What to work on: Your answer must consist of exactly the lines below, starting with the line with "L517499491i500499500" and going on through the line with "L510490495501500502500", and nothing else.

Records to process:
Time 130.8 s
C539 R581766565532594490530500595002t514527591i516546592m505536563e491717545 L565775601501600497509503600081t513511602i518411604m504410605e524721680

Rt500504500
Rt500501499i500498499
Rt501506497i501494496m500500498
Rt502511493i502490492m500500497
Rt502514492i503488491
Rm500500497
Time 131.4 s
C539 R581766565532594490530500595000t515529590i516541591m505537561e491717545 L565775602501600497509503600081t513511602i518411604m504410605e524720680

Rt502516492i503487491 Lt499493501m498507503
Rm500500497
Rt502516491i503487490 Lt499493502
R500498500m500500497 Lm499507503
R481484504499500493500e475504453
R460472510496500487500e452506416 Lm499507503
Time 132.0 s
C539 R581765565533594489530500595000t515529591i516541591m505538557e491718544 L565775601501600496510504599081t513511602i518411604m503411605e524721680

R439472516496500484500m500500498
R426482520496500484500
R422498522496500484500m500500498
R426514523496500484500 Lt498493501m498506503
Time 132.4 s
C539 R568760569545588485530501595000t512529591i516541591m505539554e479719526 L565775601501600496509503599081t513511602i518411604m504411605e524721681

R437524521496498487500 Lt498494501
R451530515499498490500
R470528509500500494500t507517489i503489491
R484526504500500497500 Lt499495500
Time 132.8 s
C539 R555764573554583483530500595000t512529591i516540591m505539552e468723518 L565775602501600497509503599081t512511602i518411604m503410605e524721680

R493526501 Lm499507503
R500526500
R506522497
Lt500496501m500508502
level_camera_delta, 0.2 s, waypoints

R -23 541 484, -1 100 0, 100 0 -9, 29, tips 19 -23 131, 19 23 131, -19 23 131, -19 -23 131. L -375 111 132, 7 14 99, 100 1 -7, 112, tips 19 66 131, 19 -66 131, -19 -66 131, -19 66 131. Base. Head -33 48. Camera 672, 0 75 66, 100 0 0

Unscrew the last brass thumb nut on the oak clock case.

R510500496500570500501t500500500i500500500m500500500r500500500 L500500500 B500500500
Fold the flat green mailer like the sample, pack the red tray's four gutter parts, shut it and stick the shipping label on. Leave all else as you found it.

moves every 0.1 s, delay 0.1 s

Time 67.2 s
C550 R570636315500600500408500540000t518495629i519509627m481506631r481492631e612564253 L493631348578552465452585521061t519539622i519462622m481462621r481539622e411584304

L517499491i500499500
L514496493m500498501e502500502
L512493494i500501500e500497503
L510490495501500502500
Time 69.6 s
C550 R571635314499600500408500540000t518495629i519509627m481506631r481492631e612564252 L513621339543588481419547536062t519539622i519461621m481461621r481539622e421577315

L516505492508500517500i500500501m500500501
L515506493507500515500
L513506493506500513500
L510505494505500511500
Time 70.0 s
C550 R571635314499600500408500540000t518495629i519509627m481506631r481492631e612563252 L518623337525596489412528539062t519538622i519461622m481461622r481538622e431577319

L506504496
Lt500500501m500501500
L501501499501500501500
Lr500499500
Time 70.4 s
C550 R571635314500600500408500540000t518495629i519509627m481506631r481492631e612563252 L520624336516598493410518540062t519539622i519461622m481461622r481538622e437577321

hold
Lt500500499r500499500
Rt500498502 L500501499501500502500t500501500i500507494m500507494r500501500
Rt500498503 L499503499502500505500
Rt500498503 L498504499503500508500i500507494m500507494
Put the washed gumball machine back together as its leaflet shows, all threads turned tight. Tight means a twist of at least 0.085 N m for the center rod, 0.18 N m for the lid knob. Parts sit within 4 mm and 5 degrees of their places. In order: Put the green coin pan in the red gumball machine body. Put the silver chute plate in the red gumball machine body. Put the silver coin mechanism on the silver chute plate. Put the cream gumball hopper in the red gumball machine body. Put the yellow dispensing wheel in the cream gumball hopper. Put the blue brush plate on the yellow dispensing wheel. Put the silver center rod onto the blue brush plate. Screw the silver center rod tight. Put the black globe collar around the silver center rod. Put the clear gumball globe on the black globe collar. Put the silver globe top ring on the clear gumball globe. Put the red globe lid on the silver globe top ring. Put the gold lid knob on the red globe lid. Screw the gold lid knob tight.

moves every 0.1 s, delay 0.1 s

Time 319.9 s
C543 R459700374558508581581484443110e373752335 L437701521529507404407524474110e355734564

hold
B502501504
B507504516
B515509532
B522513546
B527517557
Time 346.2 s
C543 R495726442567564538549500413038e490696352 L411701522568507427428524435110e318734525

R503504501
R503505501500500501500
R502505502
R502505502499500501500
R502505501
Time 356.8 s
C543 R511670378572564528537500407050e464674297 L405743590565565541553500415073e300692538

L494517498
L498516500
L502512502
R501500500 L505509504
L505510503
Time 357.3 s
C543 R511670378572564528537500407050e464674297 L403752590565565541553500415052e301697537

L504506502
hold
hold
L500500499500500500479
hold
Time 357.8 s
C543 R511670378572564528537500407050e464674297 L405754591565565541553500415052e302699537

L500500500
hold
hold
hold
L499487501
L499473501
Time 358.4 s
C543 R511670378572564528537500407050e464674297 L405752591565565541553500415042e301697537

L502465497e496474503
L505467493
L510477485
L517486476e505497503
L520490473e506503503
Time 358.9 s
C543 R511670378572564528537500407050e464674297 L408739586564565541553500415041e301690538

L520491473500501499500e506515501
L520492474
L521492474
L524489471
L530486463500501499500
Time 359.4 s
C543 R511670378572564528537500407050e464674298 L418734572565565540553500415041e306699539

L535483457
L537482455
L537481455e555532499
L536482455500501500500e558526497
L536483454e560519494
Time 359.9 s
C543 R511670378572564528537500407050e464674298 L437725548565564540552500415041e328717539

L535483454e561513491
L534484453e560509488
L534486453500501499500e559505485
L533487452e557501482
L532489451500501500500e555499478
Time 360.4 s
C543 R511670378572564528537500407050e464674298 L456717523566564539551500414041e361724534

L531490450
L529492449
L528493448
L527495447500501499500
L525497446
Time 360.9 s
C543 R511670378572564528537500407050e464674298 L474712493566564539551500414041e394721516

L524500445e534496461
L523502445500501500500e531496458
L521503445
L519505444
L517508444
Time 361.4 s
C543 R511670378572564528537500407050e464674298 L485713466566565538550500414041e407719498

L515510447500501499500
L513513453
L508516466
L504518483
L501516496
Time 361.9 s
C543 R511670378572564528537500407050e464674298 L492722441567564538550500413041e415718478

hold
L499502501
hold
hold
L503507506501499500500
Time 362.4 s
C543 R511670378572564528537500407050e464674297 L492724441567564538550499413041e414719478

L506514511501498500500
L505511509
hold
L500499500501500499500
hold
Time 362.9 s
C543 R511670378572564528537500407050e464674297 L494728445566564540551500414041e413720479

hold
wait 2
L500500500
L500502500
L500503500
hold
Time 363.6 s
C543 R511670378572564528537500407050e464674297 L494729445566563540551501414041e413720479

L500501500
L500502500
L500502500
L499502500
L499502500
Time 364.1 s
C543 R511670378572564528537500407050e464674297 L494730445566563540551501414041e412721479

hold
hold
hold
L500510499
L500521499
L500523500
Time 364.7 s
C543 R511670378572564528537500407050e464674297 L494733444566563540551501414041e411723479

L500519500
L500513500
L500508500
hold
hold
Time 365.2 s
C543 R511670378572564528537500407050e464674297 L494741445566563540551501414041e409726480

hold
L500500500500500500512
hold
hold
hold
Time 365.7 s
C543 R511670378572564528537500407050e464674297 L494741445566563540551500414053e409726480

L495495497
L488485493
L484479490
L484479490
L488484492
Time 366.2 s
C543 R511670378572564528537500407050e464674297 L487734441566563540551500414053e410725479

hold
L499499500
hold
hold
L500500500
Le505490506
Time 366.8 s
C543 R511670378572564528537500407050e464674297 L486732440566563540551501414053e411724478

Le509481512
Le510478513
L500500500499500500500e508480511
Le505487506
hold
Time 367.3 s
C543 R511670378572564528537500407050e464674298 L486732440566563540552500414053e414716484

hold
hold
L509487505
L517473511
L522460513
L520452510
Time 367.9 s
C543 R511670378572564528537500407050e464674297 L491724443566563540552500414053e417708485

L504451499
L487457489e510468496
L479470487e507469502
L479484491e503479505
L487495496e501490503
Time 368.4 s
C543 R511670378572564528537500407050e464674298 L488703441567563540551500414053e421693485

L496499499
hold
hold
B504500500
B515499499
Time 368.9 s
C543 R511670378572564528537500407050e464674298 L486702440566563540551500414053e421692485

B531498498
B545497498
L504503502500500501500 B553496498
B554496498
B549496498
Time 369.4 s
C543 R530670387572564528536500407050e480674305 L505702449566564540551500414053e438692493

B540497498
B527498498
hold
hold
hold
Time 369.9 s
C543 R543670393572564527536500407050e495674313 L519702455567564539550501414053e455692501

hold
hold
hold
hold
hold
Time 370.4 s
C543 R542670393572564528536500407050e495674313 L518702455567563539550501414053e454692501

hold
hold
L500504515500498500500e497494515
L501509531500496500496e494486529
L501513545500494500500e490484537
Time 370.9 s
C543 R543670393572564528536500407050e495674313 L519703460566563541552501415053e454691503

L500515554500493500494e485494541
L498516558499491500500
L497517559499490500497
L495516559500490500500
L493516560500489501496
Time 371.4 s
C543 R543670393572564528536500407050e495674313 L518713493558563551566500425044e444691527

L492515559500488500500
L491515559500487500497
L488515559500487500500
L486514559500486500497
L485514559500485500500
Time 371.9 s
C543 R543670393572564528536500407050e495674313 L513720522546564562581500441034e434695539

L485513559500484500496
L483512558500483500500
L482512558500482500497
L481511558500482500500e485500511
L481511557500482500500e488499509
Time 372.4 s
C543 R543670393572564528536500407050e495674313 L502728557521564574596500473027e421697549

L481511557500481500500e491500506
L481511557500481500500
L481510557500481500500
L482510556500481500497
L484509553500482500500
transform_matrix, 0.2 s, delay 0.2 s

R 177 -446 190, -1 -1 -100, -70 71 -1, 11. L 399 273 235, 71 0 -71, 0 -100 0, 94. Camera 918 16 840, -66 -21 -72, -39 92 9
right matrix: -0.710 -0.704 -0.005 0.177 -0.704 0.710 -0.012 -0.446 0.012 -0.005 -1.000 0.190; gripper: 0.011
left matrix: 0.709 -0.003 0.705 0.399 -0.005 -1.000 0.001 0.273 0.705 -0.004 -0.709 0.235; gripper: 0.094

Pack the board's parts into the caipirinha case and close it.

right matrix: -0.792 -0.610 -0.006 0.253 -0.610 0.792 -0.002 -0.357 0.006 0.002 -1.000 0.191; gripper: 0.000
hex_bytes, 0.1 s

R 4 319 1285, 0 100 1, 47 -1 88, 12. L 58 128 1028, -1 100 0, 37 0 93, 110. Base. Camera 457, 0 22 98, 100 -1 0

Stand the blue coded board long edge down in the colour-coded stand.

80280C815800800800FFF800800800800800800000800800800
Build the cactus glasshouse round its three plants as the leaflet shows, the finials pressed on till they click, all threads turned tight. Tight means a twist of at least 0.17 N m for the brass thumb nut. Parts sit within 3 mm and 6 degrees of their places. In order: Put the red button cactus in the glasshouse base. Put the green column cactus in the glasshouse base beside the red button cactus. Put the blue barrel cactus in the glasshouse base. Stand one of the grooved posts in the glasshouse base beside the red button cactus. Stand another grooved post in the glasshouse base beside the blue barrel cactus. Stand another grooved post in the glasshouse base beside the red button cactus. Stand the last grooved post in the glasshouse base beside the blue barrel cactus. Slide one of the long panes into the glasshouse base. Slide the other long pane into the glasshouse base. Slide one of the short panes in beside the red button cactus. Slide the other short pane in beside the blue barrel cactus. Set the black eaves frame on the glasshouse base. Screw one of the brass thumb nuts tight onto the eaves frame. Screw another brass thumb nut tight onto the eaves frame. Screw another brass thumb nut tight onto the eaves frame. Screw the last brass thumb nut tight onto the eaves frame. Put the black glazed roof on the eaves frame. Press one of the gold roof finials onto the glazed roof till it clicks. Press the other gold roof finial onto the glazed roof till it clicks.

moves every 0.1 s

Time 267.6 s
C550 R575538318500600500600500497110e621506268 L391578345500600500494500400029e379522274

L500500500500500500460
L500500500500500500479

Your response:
L517499491i500499500
L514496493m500498501e502500502
L512493494i500501500e500497503
L510490495501500502500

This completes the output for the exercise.